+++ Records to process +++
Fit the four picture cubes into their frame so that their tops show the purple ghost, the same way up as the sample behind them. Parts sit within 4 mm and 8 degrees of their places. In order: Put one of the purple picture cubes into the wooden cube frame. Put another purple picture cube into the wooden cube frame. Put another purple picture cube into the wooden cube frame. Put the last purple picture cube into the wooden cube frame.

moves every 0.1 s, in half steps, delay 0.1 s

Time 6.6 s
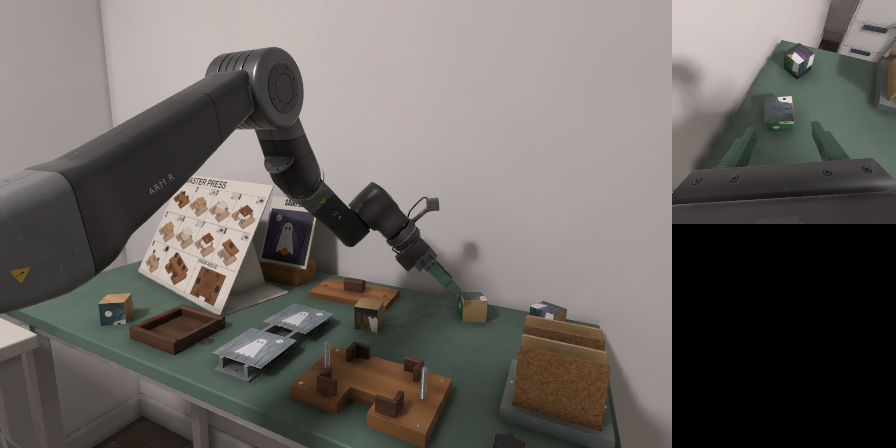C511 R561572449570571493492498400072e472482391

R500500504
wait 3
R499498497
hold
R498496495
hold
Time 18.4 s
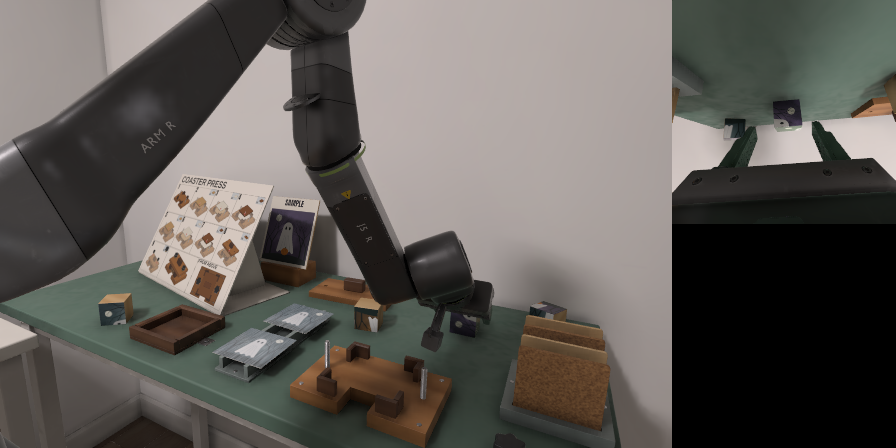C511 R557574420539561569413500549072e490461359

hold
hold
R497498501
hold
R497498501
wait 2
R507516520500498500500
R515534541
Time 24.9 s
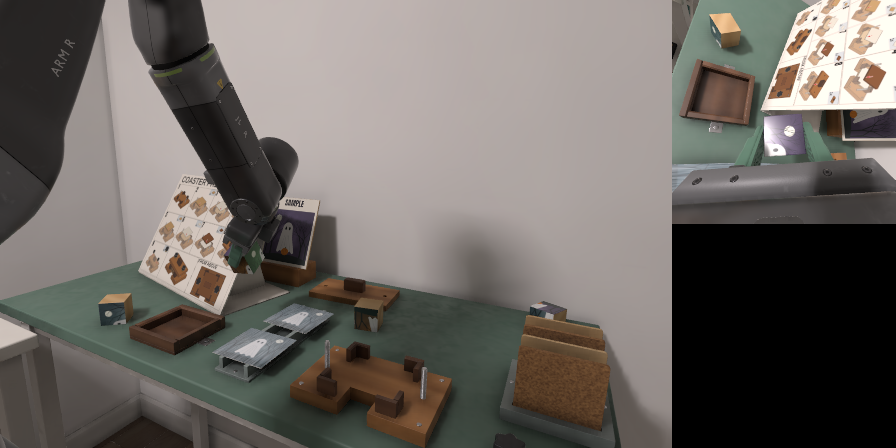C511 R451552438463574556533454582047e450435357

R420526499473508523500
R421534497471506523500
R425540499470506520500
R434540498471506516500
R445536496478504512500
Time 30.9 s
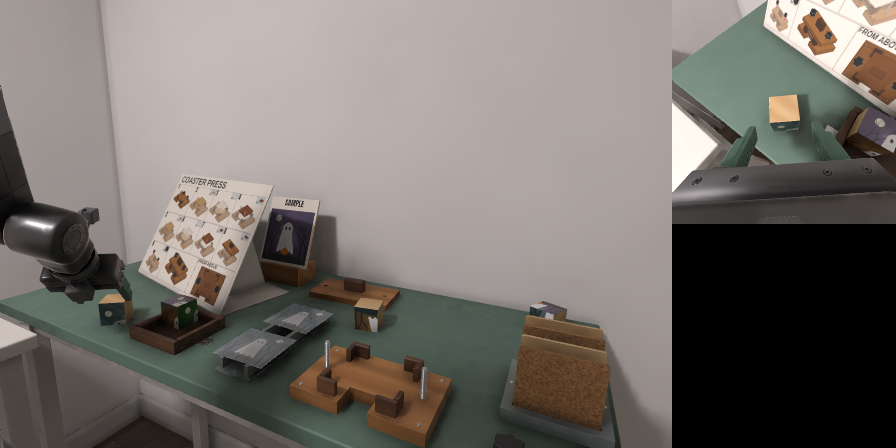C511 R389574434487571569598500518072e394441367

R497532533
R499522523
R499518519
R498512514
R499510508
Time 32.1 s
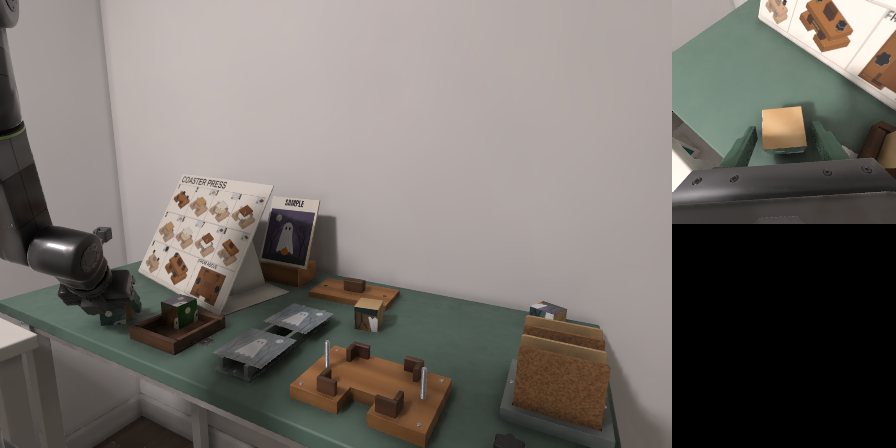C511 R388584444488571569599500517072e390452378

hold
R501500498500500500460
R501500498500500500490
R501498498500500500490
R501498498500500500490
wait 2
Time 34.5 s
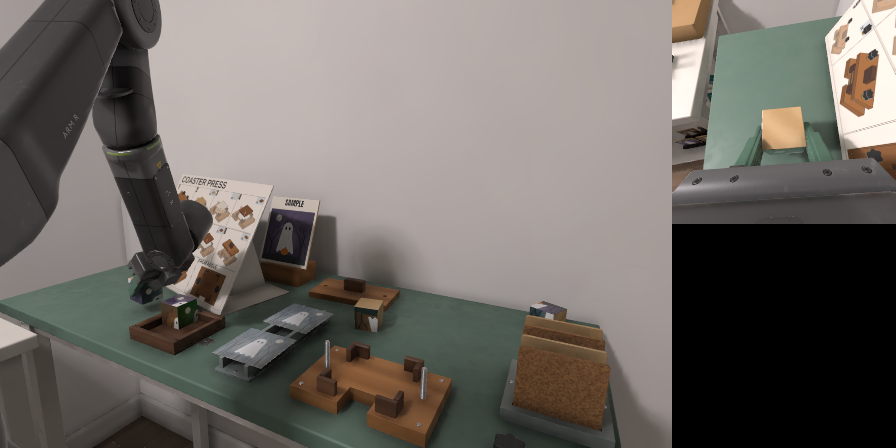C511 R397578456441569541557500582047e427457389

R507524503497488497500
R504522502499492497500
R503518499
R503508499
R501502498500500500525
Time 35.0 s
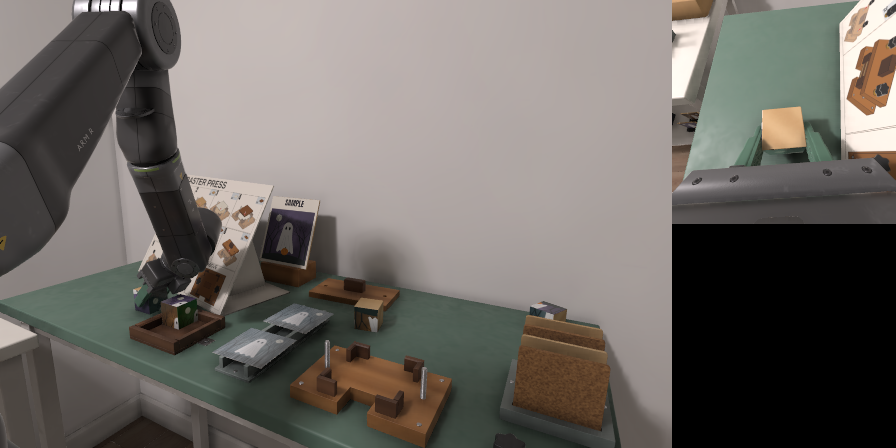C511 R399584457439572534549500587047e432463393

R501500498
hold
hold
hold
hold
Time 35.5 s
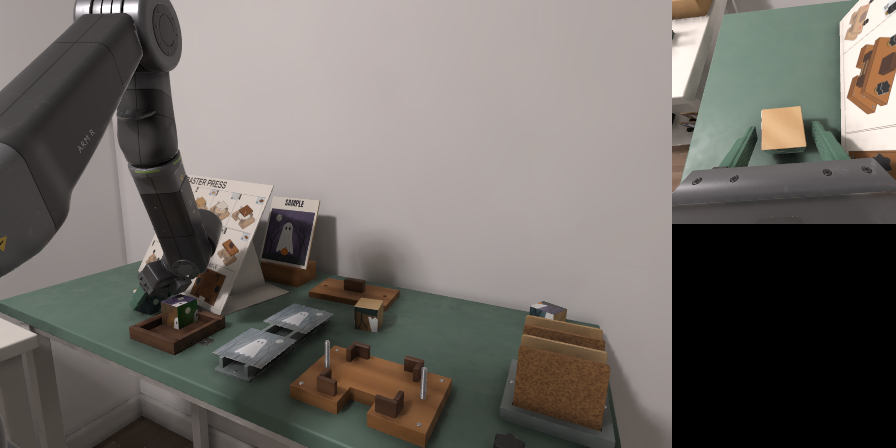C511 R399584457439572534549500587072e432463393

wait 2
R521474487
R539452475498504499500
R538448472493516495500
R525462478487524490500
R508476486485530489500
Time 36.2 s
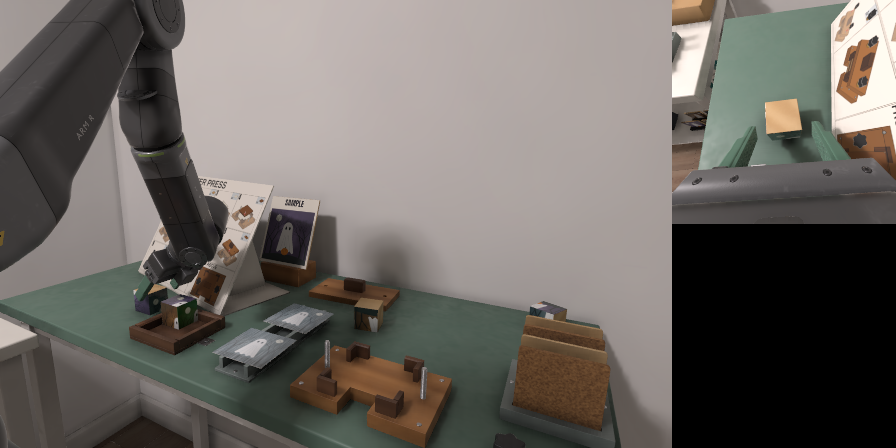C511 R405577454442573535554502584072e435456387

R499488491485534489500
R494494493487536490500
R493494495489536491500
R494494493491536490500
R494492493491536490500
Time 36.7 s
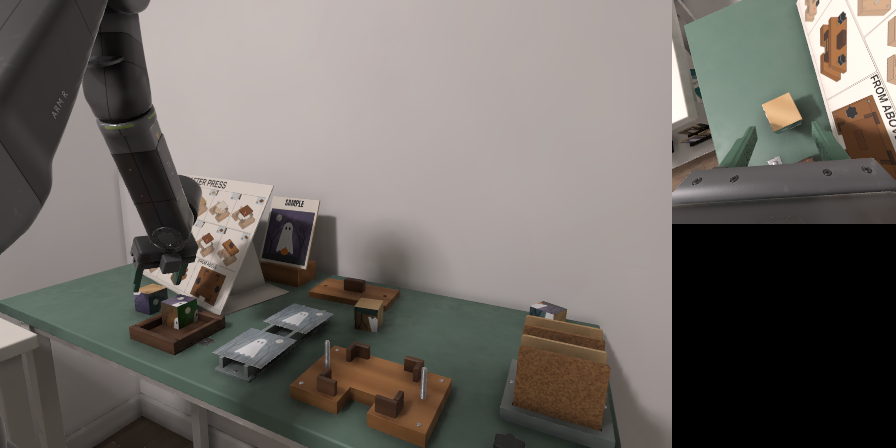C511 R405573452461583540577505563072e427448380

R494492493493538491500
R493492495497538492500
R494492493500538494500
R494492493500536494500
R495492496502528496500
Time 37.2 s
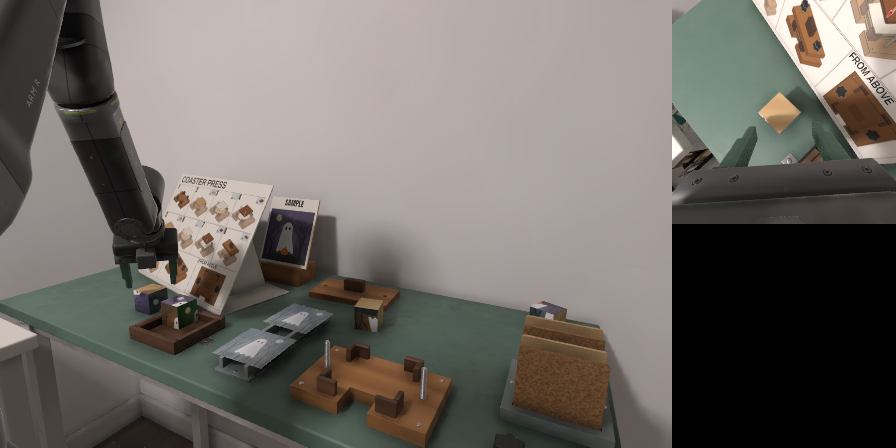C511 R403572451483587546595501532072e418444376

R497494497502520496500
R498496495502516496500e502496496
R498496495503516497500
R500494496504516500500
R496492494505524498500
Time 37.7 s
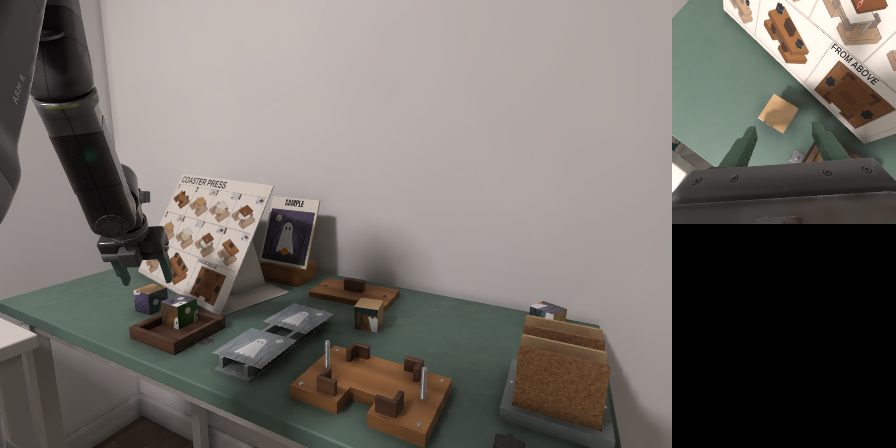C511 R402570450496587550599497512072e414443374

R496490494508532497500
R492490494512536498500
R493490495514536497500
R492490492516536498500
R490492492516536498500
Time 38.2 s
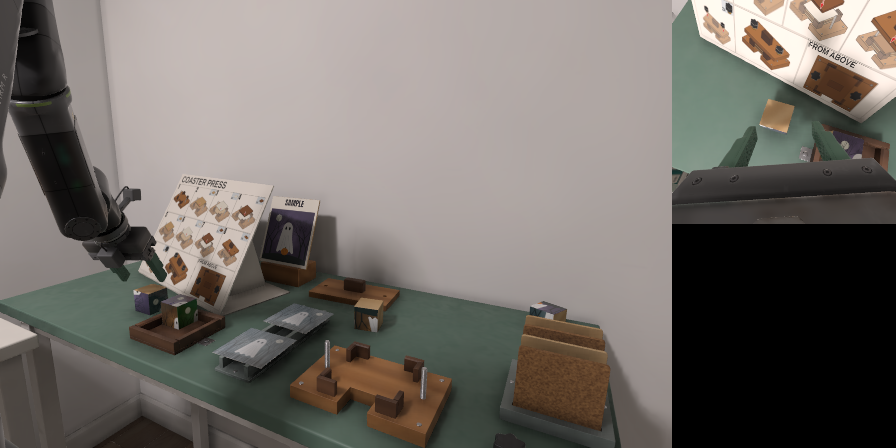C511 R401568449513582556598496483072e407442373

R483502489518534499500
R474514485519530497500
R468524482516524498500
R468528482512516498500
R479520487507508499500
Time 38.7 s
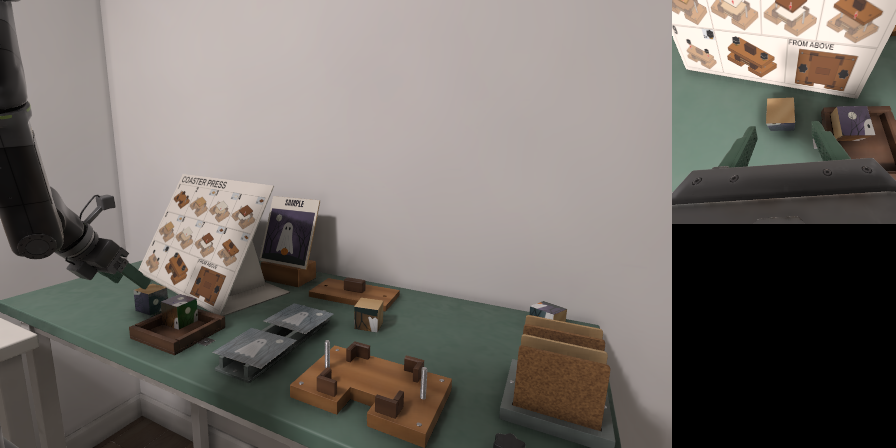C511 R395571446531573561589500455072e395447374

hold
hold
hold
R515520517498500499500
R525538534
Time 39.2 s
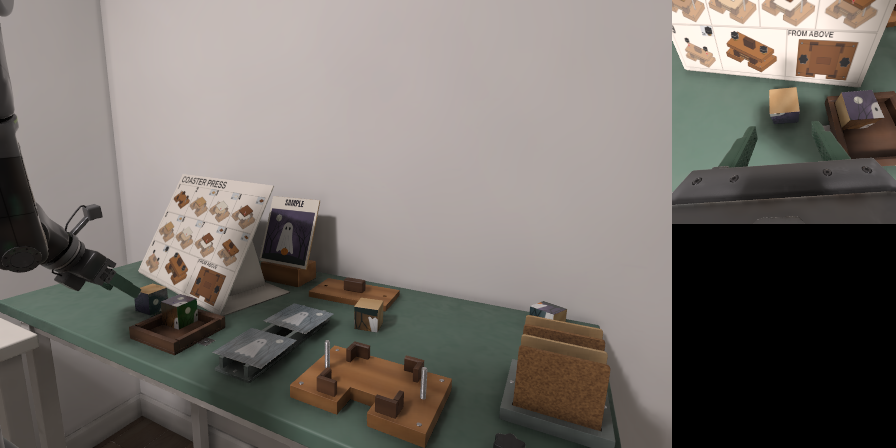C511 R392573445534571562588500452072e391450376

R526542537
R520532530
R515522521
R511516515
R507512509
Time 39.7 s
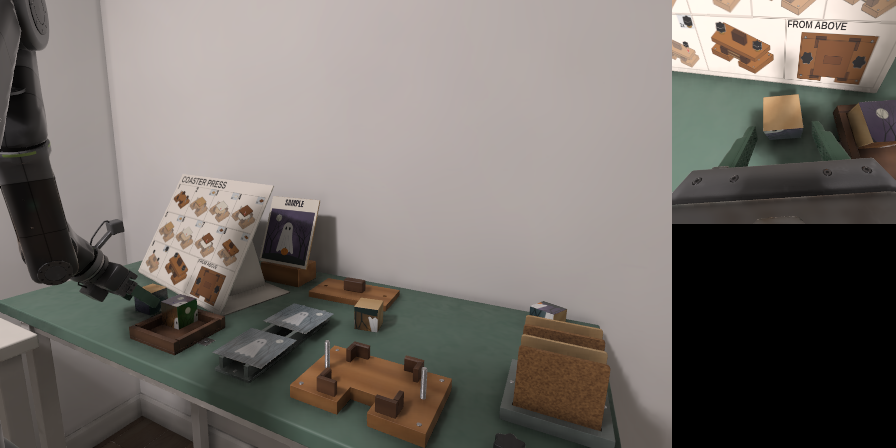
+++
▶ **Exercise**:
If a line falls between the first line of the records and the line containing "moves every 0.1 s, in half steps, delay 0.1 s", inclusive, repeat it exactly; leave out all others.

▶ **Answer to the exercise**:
Fit the four picture cubes into their frame so that their tops show the purple ghost, the same way up as the sample behind them. Parts sit within 4 mm and 8 degrees of their places. In order: Put one of the purple picture cubes into the wooden cube frame. Put another purple picture cube into the wooden cube frame. Put another purple picture cube into the wooden cube frame. Put the last purple picture cube into the wooden cube frame.

moves every 0.1 s, in half steps, delay 0.1 s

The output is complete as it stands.